Predictions, predictions

The Crystal Ball by John William Waterhouse

It is prediction time. Around about this time of year, pundits love to draw on their specialist expertise to predict significant events for the year ahead. The honest ones also revisit their previous yearly predictions to see how they did.

Philip Tetlock is an expert on expert judgement. He conducted a series of experiments between 1984-2003 to uncover whether experts were better than average at predicting outcomes in their given specialism. Predictions had to be specific and quantifiable, in areas ranging from economics to politics and internatonal relations. He found that many so-called experts were pretty bad at telling the future, and some were even worse than the man or woman on the street. Most worryingly, there was an inverse relationship between an experts fame and the accuracy of their predictions.

But he also discovered certain factors that make some experts better predictors than others. He found that training in probabilistic reasoning, avoidance of common cognitive biases, and evaluating previous guesses enabled experts to make more accurate forecasts. Predictions based on the combined judgements of multiple individuals also proved helpful.

This work has continued in the Good Judgement Project, a research project involving several thousand volunteer forecasters, which now has a commercial spin-off, Good Judgement Inc. The project has experimented with various methods of training, forming forecasters into complementary teams, and aggregation algorithms. By rigourously and systematically testing these and other factors, the system aims to uncover the determinants of accurate forecasts. It has already proven highly successful, winning a CIA-funded competition several years in a row (‘Intelligence Advanced Research Projects Activity – Aggregative Contingent Estimation’ (IARPA-ACE)).

The commercial spin-off began as an invite-only scheme, but now it has a new part called ‘Good Judgement Open’ which allows anyone to sign up and have a go. I’ve just signed up and made my first prediction in response to the following question:

“Before the end of 2016, will a North American country, the EU, or an EU member state impose sanctions on another country in response to a cyber attack or cyber espionage?”

You can view the question and the current forecast from users of the site.

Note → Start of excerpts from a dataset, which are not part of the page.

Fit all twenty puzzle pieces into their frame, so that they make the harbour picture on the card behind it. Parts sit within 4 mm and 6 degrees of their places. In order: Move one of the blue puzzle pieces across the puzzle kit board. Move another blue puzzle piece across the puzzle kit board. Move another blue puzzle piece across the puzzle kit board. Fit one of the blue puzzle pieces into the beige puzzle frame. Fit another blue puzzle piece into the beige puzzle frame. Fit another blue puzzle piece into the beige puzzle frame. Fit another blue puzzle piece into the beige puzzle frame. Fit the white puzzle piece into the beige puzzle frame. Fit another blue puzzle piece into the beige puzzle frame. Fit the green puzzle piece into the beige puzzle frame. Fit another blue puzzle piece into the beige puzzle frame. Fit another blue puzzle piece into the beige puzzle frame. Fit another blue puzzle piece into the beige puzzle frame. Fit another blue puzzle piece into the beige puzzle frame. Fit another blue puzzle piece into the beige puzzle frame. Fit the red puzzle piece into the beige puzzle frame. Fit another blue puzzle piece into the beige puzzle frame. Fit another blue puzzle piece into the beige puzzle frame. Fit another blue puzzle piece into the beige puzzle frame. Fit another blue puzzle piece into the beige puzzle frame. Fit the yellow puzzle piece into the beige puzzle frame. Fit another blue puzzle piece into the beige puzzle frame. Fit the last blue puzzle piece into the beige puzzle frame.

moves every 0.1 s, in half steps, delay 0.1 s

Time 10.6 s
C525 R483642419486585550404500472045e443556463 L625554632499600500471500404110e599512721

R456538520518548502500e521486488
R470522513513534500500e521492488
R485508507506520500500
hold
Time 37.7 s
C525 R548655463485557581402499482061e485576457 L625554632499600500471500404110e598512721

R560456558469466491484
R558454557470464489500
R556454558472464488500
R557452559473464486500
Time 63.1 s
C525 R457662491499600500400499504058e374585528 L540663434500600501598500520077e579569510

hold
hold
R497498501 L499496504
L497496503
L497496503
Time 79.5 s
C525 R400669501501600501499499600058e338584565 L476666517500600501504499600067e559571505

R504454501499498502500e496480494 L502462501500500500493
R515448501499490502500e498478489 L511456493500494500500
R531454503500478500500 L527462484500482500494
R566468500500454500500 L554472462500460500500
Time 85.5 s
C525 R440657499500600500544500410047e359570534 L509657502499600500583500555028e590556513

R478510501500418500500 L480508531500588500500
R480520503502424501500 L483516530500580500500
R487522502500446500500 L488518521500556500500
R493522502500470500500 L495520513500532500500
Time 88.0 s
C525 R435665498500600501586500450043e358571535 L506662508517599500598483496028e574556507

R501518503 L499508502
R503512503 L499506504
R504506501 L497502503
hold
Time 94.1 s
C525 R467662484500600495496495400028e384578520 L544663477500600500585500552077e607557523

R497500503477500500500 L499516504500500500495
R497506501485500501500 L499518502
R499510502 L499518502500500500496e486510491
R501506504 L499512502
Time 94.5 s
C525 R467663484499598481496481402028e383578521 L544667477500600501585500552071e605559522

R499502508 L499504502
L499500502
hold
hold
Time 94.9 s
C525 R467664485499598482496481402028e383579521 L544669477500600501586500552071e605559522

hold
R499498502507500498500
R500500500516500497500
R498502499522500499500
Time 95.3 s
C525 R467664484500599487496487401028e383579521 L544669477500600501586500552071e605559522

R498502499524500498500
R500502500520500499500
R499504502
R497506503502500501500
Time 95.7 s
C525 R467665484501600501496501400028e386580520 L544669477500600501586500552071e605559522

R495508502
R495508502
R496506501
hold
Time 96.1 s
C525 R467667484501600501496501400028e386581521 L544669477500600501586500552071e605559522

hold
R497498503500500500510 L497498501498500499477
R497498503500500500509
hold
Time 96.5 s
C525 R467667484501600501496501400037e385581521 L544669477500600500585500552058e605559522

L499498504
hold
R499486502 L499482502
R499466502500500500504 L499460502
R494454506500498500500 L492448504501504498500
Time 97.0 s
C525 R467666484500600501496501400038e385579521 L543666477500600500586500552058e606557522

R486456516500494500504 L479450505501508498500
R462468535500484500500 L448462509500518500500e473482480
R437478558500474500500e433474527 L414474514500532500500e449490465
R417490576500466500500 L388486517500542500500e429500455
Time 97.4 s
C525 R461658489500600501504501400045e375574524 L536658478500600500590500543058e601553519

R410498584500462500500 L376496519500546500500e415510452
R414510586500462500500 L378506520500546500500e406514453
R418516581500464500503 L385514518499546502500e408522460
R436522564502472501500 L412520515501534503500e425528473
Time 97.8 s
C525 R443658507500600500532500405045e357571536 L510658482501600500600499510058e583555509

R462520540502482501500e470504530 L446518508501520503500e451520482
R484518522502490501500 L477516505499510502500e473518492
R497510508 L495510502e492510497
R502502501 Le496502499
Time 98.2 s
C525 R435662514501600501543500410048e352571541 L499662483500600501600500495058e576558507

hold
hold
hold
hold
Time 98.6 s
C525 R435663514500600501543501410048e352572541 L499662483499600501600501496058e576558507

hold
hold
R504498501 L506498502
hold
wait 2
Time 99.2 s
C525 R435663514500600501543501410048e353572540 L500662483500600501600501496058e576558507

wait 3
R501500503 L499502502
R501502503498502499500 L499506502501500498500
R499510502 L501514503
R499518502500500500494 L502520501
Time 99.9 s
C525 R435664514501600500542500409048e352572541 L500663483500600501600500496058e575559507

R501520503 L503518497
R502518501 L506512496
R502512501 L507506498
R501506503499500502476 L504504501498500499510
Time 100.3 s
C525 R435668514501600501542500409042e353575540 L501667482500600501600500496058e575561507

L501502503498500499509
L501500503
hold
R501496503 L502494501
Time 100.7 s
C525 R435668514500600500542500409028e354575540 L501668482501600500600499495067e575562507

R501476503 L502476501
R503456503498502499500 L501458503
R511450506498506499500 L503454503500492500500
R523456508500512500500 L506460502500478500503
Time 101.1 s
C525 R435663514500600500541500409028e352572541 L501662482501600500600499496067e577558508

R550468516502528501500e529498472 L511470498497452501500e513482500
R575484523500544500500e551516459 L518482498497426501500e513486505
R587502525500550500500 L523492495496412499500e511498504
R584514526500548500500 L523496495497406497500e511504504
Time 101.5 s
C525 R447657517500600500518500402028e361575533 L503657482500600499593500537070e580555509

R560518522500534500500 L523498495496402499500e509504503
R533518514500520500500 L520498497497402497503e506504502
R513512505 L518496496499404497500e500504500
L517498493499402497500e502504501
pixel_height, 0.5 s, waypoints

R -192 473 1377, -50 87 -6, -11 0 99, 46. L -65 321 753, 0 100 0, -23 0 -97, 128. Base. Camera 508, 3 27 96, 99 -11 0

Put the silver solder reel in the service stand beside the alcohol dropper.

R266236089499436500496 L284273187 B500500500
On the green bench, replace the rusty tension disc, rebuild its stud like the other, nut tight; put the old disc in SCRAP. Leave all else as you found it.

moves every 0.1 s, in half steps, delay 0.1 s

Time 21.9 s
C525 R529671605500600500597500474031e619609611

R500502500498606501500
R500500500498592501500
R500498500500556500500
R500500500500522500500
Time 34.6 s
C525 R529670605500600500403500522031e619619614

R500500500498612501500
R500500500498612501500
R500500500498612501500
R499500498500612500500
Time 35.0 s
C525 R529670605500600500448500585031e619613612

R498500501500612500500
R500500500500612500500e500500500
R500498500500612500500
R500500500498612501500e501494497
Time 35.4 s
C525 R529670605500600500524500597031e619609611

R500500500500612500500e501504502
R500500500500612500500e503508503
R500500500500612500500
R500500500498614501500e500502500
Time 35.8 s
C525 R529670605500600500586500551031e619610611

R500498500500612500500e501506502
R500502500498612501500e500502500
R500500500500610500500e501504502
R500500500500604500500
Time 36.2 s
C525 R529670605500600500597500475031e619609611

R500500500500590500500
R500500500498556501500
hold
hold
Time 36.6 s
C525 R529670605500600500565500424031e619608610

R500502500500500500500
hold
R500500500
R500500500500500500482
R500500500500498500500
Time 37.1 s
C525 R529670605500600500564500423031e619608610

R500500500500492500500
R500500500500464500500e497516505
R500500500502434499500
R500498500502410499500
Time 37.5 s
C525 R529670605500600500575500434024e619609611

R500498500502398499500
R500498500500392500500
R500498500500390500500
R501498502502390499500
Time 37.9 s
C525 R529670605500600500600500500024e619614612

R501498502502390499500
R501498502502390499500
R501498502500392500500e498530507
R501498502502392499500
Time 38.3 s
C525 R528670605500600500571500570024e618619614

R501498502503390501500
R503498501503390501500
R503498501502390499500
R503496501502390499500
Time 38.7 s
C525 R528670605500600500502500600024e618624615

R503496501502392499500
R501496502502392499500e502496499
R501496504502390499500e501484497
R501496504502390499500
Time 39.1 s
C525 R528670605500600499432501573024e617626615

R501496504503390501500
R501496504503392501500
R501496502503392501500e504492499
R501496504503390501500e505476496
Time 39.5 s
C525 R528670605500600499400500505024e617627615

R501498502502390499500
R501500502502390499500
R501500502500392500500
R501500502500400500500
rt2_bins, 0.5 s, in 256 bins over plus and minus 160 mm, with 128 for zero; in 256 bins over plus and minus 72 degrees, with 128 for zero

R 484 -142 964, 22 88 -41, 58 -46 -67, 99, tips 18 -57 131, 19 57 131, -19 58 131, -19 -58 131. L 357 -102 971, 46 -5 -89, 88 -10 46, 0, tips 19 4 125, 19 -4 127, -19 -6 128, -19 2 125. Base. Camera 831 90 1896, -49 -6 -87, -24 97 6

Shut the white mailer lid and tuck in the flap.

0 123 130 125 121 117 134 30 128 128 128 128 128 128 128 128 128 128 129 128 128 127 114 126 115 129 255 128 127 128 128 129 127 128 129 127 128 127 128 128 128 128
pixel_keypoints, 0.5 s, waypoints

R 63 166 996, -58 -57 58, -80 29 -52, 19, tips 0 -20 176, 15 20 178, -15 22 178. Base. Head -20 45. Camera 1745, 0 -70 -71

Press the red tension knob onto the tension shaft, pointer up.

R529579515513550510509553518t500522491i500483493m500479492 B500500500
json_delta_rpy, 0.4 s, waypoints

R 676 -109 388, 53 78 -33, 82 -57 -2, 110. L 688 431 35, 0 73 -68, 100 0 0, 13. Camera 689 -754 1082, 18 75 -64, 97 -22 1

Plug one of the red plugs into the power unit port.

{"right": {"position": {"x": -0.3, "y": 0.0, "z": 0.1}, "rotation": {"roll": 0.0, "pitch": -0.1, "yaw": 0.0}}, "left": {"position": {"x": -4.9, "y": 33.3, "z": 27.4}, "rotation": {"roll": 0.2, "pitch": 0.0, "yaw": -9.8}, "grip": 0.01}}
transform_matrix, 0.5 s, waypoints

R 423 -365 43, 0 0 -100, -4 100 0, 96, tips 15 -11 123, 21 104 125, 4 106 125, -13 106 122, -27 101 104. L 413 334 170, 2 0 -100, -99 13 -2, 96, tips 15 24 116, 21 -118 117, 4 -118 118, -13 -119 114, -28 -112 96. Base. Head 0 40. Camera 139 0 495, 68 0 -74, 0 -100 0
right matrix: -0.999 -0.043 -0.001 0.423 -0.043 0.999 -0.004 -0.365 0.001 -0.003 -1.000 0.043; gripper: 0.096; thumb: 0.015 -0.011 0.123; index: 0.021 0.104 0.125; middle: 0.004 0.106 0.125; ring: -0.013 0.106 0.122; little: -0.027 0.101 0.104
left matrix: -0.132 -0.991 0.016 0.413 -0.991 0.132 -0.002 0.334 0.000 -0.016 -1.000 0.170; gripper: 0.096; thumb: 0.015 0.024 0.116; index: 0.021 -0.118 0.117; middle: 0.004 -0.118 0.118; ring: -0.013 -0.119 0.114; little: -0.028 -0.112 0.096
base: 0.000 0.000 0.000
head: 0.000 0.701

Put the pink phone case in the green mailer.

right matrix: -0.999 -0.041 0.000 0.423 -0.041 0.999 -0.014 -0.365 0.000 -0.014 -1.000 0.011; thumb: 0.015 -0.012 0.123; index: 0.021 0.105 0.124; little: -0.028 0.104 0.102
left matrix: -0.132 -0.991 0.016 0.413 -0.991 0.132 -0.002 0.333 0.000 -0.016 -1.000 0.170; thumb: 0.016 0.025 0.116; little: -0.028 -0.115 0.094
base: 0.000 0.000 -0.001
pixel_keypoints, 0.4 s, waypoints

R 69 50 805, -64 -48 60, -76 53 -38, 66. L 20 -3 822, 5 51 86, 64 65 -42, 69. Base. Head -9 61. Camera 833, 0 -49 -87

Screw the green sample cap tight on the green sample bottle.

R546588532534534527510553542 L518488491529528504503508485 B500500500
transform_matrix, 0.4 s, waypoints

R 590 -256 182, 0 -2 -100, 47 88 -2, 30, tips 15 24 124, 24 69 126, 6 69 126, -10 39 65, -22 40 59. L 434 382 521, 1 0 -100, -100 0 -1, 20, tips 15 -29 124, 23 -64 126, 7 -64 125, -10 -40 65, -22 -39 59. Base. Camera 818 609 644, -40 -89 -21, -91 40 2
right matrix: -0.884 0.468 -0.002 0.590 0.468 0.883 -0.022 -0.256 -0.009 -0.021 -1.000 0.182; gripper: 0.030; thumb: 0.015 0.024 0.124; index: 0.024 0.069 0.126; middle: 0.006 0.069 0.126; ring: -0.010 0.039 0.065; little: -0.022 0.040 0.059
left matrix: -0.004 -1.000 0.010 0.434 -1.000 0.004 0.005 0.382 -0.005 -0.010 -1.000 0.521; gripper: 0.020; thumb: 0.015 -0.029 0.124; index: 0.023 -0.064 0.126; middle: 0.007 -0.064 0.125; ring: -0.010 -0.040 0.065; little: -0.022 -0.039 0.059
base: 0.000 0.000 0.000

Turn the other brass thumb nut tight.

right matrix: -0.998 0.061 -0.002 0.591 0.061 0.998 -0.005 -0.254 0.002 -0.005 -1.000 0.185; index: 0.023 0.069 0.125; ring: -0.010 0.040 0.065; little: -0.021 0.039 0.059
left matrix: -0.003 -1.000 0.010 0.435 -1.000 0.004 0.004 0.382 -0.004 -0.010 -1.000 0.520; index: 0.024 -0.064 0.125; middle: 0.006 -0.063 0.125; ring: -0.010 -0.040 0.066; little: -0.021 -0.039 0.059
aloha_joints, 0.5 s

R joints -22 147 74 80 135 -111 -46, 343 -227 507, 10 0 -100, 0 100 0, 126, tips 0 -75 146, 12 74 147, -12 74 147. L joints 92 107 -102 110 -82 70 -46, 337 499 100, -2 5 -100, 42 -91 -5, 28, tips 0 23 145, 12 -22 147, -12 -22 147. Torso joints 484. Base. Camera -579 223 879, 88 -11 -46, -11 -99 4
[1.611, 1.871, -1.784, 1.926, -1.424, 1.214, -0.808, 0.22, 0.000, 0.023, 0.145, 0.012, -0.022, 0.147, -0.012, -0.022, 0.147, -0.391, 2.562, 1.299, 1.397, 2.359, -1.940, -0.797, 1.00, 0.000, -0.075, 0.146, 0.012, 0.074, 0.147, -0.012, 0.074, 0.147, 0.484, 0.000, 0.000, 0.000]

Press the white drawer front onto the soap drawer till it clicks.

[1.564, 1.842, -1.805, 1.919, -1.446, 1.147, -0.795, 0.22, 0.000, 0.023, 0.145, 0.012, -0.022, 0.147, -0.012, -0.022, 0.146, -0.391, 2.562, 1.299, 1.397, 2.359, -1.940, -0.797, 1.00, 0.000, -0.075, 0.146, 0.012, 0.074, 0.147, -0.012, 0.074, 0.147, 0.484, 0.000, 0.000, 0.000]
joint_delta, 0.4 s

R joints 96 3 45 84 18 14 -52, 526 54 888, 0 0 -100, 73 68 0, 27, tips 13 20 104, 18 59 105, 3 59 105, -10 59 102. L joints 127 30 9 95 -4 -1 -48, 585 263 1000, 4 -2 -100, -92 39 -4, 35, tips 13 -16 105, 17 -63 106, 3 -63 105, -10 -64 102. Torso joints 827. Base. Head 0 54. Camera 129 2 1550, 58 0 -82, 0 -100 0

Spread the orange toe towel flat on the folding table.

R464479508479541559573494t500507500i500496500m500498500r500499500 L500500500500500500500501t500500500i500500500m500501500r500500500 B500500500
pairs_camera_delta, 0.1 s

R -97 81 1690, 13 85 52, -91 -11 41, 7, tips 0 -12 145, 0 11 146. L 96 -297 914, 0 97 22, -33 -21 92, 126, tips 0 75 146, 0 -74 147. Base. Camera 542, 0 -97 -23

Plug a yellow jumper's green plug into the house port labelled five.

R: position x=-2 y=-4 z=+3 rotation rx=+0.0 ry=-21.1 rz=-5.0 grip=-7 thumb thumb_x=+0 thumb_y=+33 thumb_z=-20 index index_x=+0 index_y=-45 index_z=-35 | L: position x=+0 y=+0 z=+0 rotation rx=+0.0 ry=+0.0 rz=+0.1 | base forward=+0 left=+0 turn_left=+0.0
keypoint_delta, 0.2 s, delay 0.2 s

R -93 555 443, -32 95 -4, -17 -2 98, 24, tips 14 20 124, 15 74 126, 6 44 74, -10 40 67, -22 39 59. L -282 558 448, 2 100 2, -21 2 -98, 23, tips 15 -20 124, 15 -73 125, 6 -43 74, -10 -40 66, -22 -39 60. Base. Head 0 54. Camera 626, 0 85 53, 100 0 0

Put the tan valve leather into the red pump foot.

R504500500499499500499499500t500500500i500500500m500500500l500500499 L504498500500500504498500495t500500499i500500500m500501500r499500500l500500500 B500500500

Users compete to be the most prescient in their chosen areas of expertise.

It’s an interesting concept. I expect it will also prove to be a pretty shrewd way of harvest intelligence and recruit superforecasters for Good Judgement Inc. In this sense the business model is like Facebook and Google, i.e. monetising user data, although not in order to sell targeted advertising.

I can think of a number of ways the site could be improved further. I’d like to be given a tool which helps me break down my prediction into various necessary and jointly sufficient elements and allow me to place a probability estimate on each. For instance, let’s say the question about international sanctions in response to a cyberattack depends on several factors; the likelihood of severe attacks, the ability of digital forensics to determine the origin of the attack, and the likelihood of sanctions as a response. I have more certainty about some of these factors than others, so a system which split them into parts, and periodically revise them, would be helpful (in Bayesian terms, I’d like to be explicit about my priors and posteriors).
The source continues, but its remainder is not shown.